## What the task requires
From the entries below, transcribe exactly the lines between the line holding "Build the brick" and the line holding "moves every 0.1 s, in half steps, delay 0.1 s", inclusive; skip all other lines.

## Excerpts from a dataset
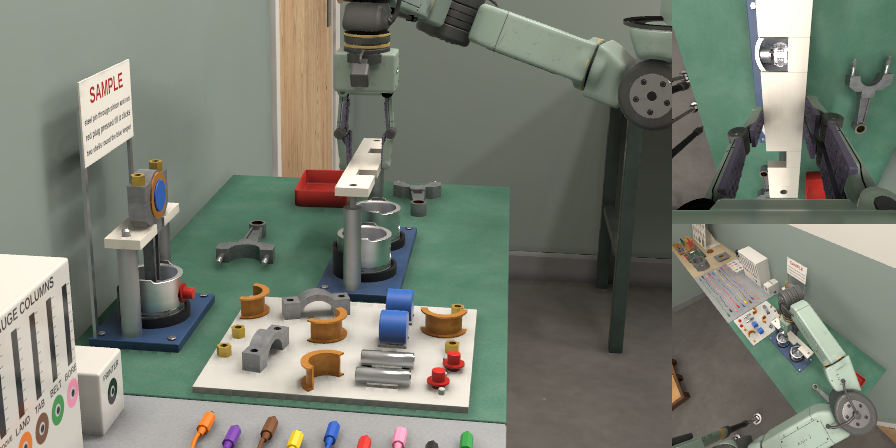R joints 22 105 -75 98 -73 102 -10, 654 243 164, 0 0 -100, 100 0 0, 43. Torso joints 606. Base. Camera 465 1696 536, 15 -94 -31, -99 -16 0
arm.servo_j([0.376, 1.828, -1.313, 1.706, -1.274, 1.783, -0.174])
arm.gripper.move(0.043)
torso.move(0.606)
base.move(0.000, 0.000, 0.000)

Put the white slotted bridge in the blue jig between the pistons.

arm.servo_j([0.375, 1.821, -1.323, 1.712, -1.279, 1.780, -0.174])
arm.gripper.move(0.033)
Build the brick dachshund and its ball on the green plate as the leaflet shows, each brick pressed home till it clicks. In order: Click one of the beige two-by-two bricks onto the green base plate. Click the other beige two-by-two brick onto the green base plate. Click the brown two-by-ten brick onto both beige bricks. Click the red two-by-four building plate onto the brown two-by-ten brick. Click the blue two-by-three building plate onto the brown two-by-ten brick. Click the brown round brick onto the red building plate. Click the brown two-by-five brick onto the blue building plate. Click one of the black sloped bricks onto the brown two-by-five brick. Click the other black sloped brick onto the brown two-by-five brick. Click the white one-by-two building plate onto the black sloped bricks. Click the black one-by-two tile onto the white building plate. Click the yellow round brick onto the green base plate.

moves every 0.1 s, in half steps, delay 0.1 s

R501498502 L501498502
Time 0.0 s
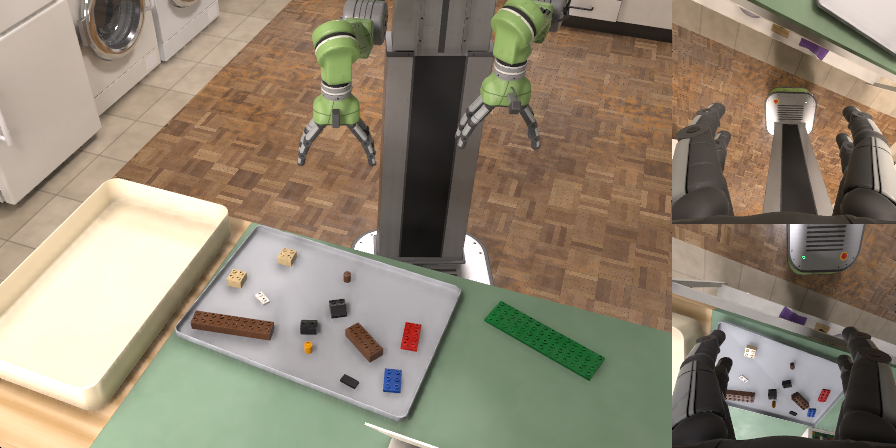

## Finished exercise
Build the brick dachshund and its ball on the green plate as the leaflet shows, each brick pressed home till it clicks. In order: Click one of the beige two-by-two bricks onto the green base plate. Click the other beige two-by-two brick onto the green base plate. Click the brown two-by-ten brick onto both beige bricks. Click the red two-by-four building plate onto the brown two-by-ten brick. Click the blue two-by-three building plate onto the brown two-by-ten brick. Click the brown round brick onto the red building plate. Click the brown two-by-five brick onto the blue building plate. Click one of the black sloped bricks onto the brown two-by-five brick. Click the other black sloped brick onto the brown two-by-five brick. Click the white one-by-two building plate onto the black sloped bricks. Click the black one-by-two tile onto the white building plate. Click the yellow round brick onto the green base plate.

moves every 0.1 s, in half steps, delay 0.1 s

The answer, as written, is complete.